The second option would be to simply eliminate the PBGC, and instead require all pension plans to carry private insurance at full market rates. This would automatically address the issue of underfunding; the insurance companies would have to enforce proper funding, or risk massive losses in the event of having to take over in the event of a pension plan failure.
The third option would be to require that until the federal government chooses either of the first two options, the federal government must treat the PBGC deficit as an official liability of the federal government, to be factored into federal budgets.

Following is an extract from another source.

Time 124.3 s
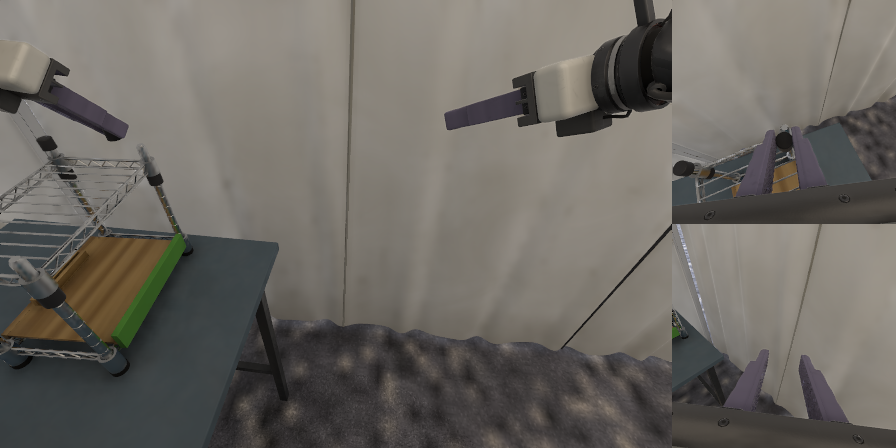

Regarding the second option, Blahous notes most of us suspect that as long as the PBGC is a government entity, legislators will always be tempted to tinker with it at the behest of some favored union or protected industry, which will make it hard to enforce full-funding of its liabilities. But there is a problem with the idea of allowing private insurers to take over: what to do with the existing "legacy debt"? Try to force private insurance companies to collect not just enough in premiums to cover future liabilities, but the past deficit as well? Or have the taxpayers assume that debt outright?
Without adopting either of the first two options, i.e., by keeping the status quo, the nation is drifting towards a massive bailout of a huge number of pension plans. This would be grotesquely unfair. The four-fifths of American workers who do not have defined benefit plans would be responsible to pay through their taxes the plush pensions of the one-fifth of workers who do have such plans.

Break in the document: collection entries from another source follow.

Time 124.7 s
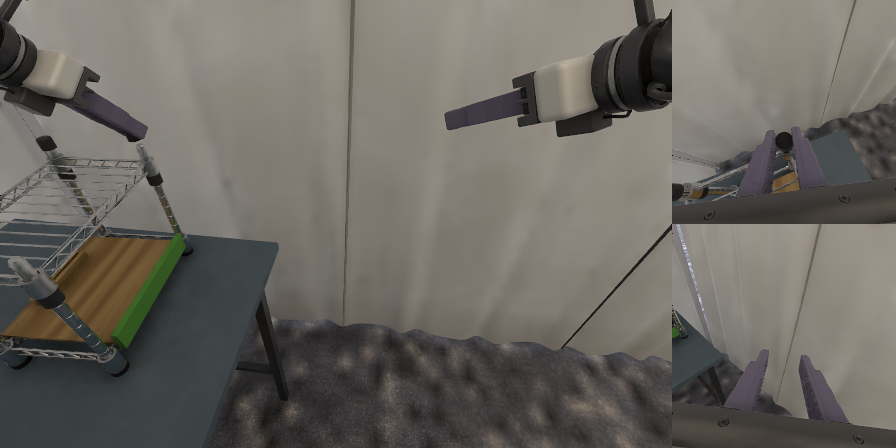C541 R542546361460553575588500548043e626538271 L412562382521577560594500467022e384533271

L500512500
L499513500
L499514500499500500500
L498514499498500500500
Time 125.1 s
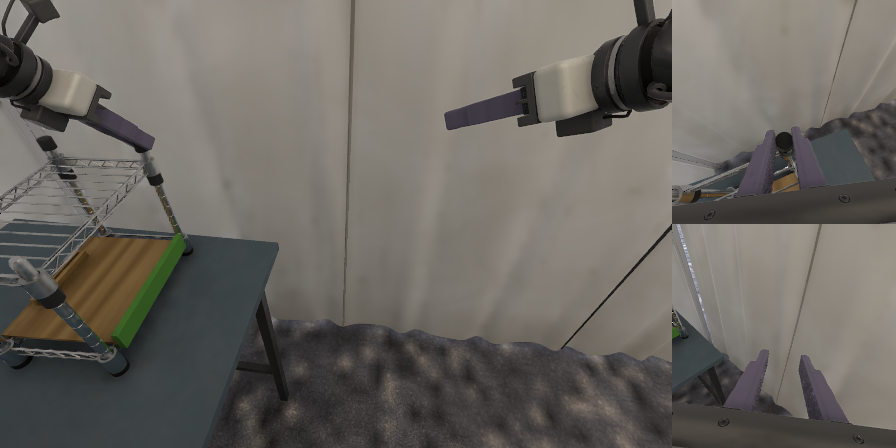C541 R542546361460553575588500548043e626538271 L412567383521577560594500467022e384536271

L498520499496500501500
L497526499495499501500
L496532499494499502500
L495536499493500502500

Would that mean the federal government would then guarantee all defined contribution plans (such as 401ks) against any value lost in stock market declines? How would the federal government -- already facing trillions of dollars in unfunded Social Security, Medicare, and Medicaid liabilities -- handle all that new debt?
Here is where the case for option #3 comes in. As long as we are as a nation liable for the future shortfalls of the PBGC, those liabilities should be honestly listed in our budgets. Perhaps seeing this will finally move the public towards one of the first two options -- preferably the second.
Of all the formidable challenges our country faces, the greatest one over the next decade will be dealing with the unfunded liabilities at both the state and federal levels. These liabilities are the cumulative consequence of 75 years of so-called progressive programs, and are exploding because of demographic changes, pushing the nation towards a fiscal cliff. The PBGC is a big part of this great challenge, and we all owe Blahous our gratitude for bringing us up to date.
Gary Jason is a contributing editor to Liberty and a philosophy instructor.